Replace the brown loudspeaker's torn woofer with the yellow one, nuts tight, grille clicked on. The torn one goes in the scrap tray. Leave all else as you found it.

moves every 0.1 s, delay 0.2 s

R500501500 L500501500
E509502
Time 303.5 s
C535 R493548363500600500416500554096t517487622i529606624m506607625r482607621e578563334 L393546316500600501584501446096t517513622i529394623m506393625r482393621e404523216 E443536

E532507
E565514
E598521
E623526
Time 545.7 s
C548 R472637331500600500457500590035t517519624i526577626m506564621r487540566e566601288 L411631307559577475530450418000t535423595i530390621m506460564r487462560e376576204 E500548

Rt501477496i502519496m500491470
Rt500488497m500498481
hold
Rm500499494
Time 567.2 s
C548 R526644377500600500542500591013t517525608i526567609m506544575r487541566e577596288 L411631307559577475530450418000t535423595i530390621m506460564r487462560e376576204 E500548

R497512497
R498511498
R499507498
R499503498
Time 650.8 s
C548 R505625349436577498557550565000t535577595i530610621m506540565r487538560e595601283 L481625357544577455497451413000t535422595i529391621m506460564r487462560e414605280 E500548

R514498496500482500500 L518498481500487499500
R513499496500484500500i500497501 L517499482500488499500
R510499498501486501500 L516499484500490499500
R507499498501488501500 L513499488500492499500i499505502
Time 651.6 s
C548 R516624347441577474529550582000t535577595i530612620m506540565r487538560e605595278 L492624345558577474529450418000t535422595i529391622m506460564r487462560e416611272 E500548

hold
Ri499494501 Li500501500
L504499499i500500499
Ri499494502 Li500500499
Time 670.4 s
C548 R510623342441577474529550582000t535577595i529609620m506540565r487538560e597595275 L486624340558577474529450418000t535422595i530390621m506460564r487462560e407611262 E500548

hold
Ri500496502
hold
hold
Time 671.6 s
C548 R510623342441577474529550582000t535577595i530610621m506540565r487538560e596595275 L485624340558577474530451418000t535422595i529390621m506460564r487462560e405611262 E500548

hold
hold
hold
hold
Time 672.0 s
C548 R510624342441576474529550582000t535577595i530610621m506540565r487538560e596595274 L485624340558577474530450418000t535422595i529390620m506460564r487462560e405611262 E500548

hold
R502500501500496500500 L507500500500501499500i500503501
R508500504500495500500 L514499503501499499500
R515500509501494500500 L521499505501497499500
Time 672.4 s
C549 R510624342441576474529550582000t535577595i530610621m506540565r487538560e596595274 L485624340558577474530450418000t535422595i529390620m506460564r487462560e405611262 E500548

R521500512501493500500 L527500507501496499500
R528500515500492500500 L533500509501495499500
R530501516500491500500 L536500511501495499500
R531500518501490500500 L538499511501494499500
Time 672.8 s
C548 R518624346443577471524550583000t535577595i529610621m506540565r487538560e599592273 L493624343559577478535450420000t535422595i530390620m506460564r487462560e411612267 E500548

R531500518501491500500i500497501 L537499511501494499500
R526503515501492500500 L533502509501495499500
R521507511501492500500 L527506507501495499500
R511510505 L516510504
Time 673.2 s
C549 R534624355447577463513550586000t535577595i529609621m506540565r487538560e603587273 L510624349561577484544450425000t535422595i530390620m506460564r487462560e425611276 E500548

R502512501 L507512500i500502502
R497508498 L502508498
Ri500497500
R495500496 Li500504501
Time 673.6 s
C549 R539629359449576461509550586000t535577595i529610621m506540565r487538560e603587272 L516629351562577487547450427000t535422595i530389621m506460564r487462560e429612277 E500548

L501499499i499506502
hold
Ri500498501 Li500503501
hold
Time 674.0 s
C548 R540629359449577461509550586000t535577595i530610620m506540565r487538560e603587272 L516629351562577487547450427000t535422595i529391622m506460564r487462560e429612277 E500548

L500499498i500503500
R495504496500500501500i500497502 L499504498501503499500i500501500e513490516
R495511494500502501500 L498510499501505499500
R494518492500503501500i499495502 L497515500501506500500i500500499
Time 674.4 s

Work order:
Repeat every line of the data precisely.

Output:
Replace the brown loudspeaker's torn woofer with the yellow one, nuts tight, grille clicked on. The torn one goes in the scrap tray. Leave all else as you found it.

moves every 0.1 s, delay 0.2 s

R500501500 L500501500
E509502
Time 303.5 s
C535 R493548363500600500416500554096t517487622i529606624m506607625r482607621e578563334 L393546316500600501584501446096t517513622i529394623m506393625r482393621e404523216 E443536

E532507
E565514
E598521
E623526
Time 545.7 s
C548 R472637331500600500457500590035t517519624i526577626m506564621r487540566e566601288 L411631307559577475530450418000t535423595i530390621m506460564r487462560e376576204 E500548

Rt501477496i502519496m500491470
Rt500488497m500498481
hold
Rm500499494
Time 567.2 s
C548 R526644377500600500542500591013t517525608i526567609m506544575r487541566e577596288 L411631307559577475530450418000t535423595i530390621m506460564r487462560e376576204 E500548

R497512497
R498511498
R499507498
R499503498
Time 650.8 s
C548 R505625349436577498557550565000t535577595i530610621m506540565r487538560e595601283 L481625357544577455497451413000t535422595i529391621m506460564r487462560e414605280 E500548

R514498496500482500500 L518498481500487499500
R513499496500484500500i500497501 L517499482500488499500
R510499498501486501500 L516499484500490499500
R507499498501488501500 L513499488500492499500i499505502
Time 651.6 s
C548 R516624347441577474529550582000t535577595i530612620m506540565r487538560e605595278 L492624345558577474529450418000t535422595i529391622m506460564r487462560e416611272 E500548

hold
Ri499494501 Li500501500
L504499499i500500499
Ri499494502 Li500500499
Time 670.4 s
C548 R510623342441577474529550582000t535577595i529609620m506540565r487538560e597595275 L486624340558577474529450418000t535422595i530390621m506460564r487462560e407611262 E500548

hold
Ri500496502
hold
hold
Time 671.6 s
C548 R510623342441577474529550582000t535577595i530610621m506540565r487538560e596595275 L485624340558577474530451418000t535422595i529390621m506460564r487462560e405611262 E500548

hold
hold
hold
hold
Time 672.0 s
C548 R510624342441576474529550582000t535577595i530610621m506540565r487538560e596595274 L485624340558577474530450418000t535422595i529390620m506460564r487462560e405611262 E500548

hold
R502500501500496500500 L507500500500501499500i500503501
R508500504500495500500 L514499503501499499500
R515500509501494500500 L521499505501497499500
Time 672.4 s
C549 R510624342441576474529550582000t535577595i530610621m506540565r487538560e596595274 L485624340558577474530450418000t535422595i529390620m506460564r487462560e405611262 E500548

R521500512501493500500 L527500507501496499500
R528500515500492500500 L533500509501495499500
R530501516500491500500 L536500511501495499500
R531500518501490500500 L538499511501494499500
Time 672.8 s
C548 R518624346443577471524550583000t535577595i529610621m506540565r487538560e599592273 L493624343559577478535450420000t535422595i530390620m506460564r487462560e411612267 E500548

R531500518501491500500i500497501 L537499511501494499500
R526503515501492500500 L533502509501495499500
R521507511501492500500 L527506507501495499500
R511510505 L516510504
Time 673.2 s
C549 R534624355447577463513550586000t535577595i529609621m506540565r487538560e603587273 L510624349561577484544450425000t535422595i530390620m506460564r487462560e425611276 E500548

R502512501 L507512500i500502502
R497508498 L502508498
Ri500497500
R495500496 Li500504501
Time 673.6 s
C549 R539629359449576461509550586000t535577595i529610621m506540565r487538560e603587272 L516629351562577487547450427000t535422595i530389621m506460564r487462560e429612277 E500548

L501499499i499506502
hold
Ri500498501 Li500503501
hold
Time 674.0 s
C548 R540629359449577461509550586000t535577595i530610620m506540565r487538560e603587272 L516629351562577487547450427000t535422595i529391622m506460564r487462560e429612277 E500548

L500499498i500503500
R495504496500500501500i500497502 L499504498501503499500i500501500e513490516
R495511494500502501500 L498510499501505499500
R494518492500503501500i499495502 L497515500501506500500i500500499
Time 674.4 s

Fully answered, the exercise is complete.